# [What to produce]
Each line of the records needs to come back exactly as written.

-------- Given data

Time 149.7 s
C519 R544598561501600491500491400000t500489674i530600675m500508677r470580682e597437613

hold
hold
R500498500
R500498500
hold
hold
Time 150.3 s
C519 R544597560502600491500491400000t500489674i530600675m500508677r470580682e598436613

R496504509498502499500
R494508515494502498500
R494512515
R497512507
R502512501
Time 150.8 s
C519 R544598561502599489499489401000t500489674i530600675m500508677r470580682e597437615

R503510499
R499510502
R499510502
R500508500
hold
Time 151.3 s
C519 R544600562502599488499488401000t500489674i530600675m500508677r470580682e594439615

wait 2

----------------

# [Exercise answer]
Time 149.7 s
C519 R544598561501600491500491400000t500489674i530600675m500508677r470580682e597437613

hold
hold
R500498500
R500498500
hold
hold
Time 150.3 s
C519 R544597560502600491500491400000t500489674i530600675m500508677r470580682e598436613

R496504509498502499500
R494508515494502498500
R494512515
R497512507
R502512501
Time 150.8 s
C519 R544598561502599489499489401000t500489674i530600675m500508677r470580682e597437615

R503510499
R499510502
R499510502
R500508500
hold
Time 151.3 s
C519 R544600562502599488499488401000t500489674i530600675m500508677r470580682e594439615

wait 2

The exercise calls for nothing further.